Starmer contre Starmer : Pourquoi l'ancien avocat des droits de l'homme hésite-t-il autant à défendre les droits de l'homme ?

Starmer contre Starmer : Pourquoi l'ancien avocat des droits de l'homme hésite-t-il autant à défendre les droits de l'homme ?

Le système mondial des droits humains – les lois, normes et mécanismes conçus pour protéger les individus contre les abus des gouvernements – est aujourd'hui plus menacé qu'à aucun moment depuis 1945. Heureusement, le Royaume-Uni dispose désormais d'un Premier ministre exceptionnellement qualifié pour relever ce défi. Keir Starmer est un avocat et procureur respecté spécialisé dans les droits humains, avec trois décennies d'expérience et un engagement personnel contre les injustices. Il possède une connaissance encyclopédique du droit des droits humains – il a littéralement écrit le livre de référence sur les droits humains en Europe – et a travaillé à tous les niveaux du système judiciaire. (Il est le seul Premier ministre britannique, et probablement le seul dirigeant mondial, à avoir plaidé une affaire de génocide – représentant la Croatie contre la Serbie en 2014 devant la Cour internationale de Justice.) Son passage comme Directeur des poursuites pénales lui a également donné une compréhension rare du fonctionnement concret du gouvernement.

Mais il y a un problème : une autre figure puissante que les critiques accusent de saper les droits humains. Cette personne flatte les dirigeants autoritaires à l'étranger, affaiblit les protections pour les groupes vulnérables au Royaume-Uni, assimile les manifestations pacifiques à du terrorisme, et fait pression sur les festivals pour exclure des artistes dont il désapprouve les opinions. Il attaque parfois les tribunaux dont l'indépendance est cruciale pour les droits humains, tout en évitant de prendre des positions claires sur des questions vitales à travers des arguties juridiques. Même certains de ses soutiens admettent qu'il s'agit d'un opportuniste impitoyable prêt à abandonner ses principes pour un gain politique.

Cette personne est aussi Keir Starmer.

Depuis l'arrivée au pouvoir des travaillistes en 2024, beaucoup a été écrit sur leurs faux pas. Mais une question m'a particulièrement frappé : pourquoi leur bilan en matière de droits humains – le domaine où le gouvernement Starmer devrait être le plus solide – est-il si incohérent ? Pendant six mois, j'ai interrogé des proches du Parti travailliste, d'anciens collègues juridiques de Starmer et des experts en droits humains pour comprendre comment l'avocat influence le Premier ministre.

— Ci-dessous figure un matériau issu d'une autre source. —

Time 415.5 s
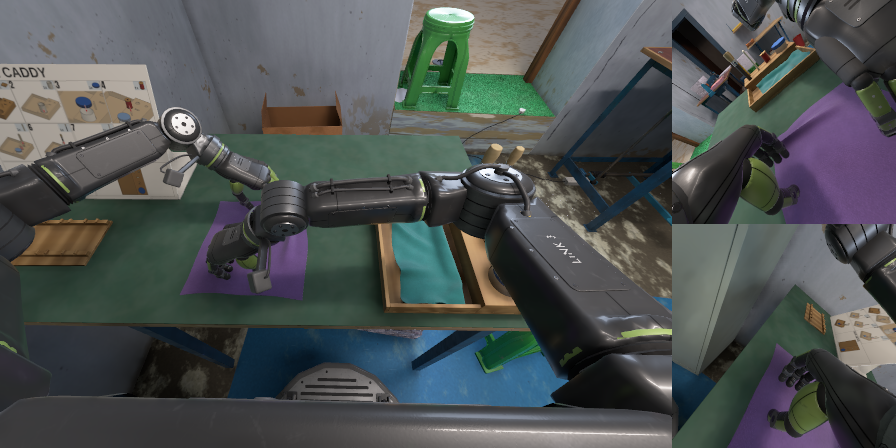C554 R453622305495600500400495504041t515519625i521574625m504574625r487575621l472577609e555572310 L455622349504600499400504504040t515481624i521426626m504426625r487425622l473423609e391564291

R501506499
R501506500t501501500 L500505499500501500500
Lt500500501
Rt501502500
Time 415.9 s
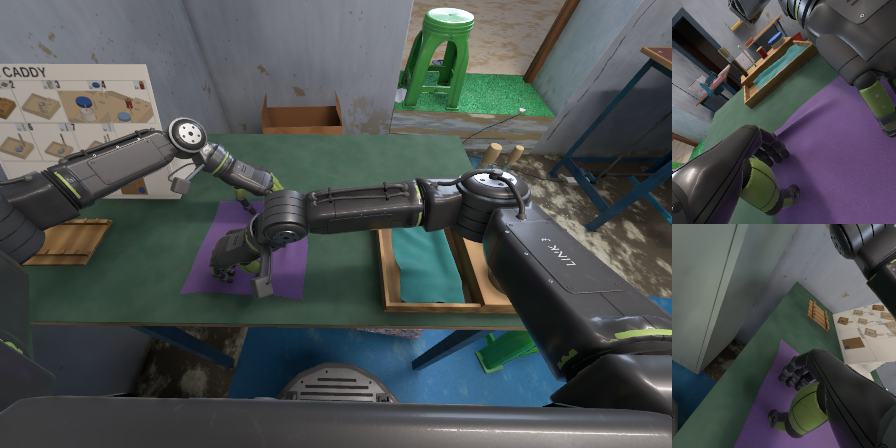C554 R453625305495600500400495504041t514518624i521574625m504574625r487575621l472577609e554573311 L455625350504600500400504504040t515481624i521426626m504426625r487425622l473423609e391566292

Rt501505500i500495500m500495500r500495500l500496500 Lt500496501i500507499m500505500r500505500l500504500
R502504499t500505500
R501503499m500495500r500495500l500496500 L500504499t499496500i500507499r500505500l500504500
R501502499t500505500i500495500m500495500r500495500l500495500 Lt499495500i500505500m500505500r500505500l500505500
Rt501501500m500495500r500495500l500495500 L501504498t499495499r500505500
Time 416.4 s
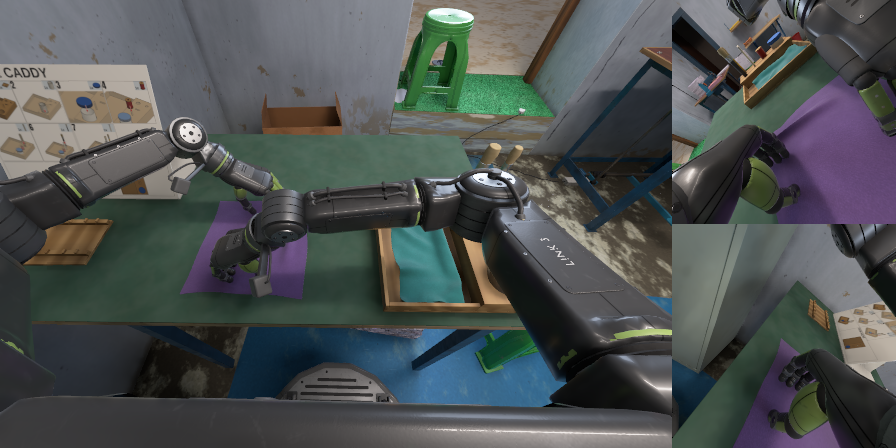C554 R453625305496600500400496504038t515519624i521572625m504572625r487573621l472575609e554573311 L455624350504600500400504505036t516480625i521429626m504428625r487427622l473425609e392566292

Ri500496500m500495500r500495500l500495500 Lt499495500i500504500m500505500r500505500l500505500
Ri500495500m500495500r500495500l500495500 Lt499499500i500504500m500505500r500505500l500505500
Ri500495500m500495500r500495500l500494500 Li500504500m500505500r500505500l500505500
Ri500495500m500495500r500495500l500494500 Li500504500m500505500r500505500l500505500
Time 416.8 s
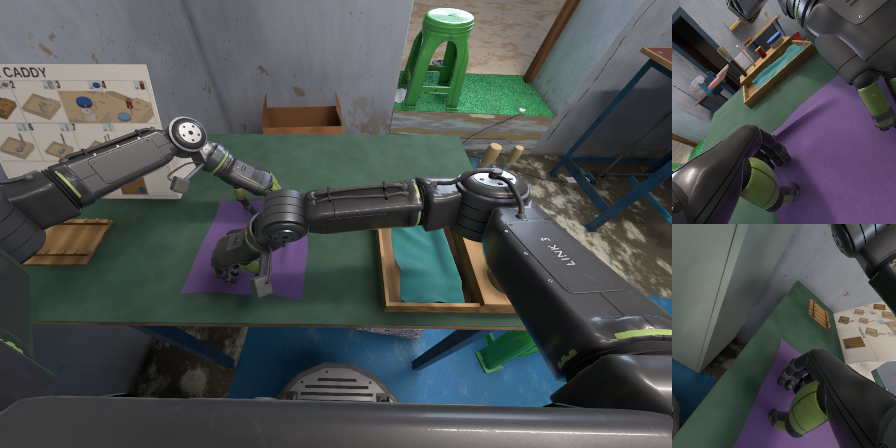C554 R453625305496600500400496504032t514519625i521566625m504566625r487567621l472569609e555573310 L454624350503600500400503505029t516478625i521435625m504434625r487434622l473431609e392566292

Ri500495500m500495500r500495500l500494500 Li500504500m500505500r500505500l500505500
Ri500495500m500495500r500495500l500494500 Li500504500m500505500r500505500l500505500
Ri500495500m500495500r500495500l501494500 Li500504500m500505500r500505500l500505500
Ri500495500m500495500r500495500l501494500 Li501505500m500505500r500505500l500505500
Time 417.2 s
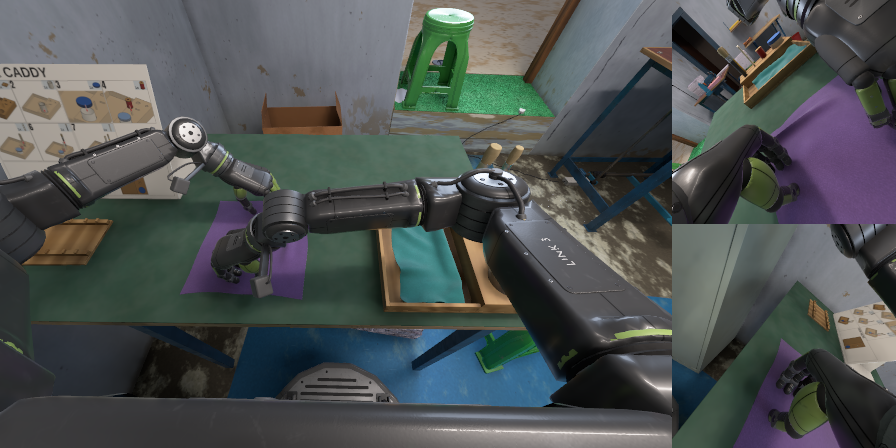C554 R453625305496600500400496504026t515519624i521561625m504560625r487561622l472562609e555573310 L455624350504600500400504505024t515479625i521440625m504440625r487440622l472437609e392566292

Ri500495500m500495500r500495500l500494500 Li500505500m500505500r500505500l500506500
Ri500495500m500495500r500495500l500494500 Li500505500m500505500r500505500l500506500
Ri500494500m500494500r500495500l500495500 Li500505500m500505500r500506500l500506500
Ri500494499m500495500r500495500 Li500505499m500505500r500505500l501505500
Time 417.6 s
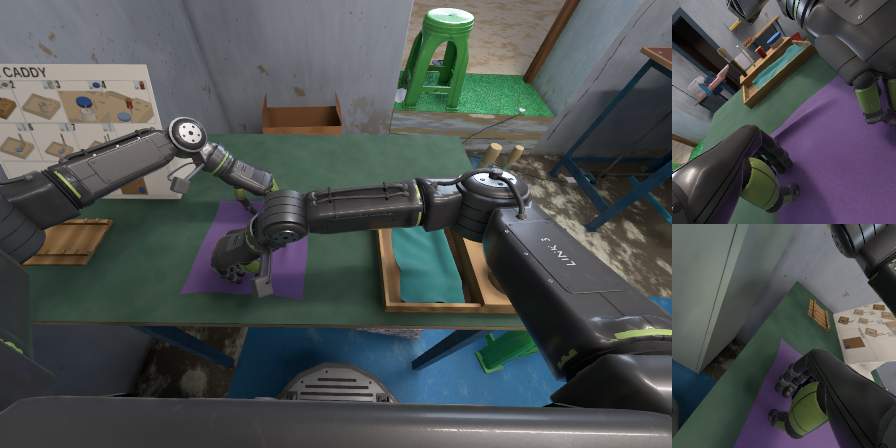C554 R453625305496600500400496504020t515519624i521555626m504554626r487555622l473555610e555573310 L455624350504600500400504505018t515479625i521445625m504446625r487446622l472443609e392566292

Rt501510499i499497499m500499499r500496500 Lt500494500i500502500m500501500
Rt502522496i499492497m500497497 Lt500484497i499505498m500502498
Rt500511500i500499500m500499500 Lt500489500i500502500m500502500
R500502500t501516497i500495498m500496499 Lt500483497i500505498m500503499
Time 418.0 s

Certains voient des progrès après les années chaotiques de Johnson, Truss et Sunak. "Stabiliser l'engagement britannique envers le droit alors que la tendance mondiale est au recul est une réalisation majeure", estime Conor Gearty, professeur de droits humains à la LSE qui connaît bien Starmer. Philippe Sands, avocat et critique virulent de la guerre en Irak, note que le Royaume-Uni reconstruit lentement la crédibilité perdue il y a 20 ans : "Lors des réunions à l'ONU et au Conseil de l'Europe, la Grande-Bretagne est à nouveau prise au sérieux sur les droits humains." Sands salue la poussée des travaillistes pour un tribunal sur les crimes de guerre russes malgré les hésitations américaines – des efforts que lui et Gearty attribuent en partie aux compétences de Starmer en gestion de crise. "Les avocats prospèrent dans le chaos", remarque un avocat chevronné ayant travaillé avec lui.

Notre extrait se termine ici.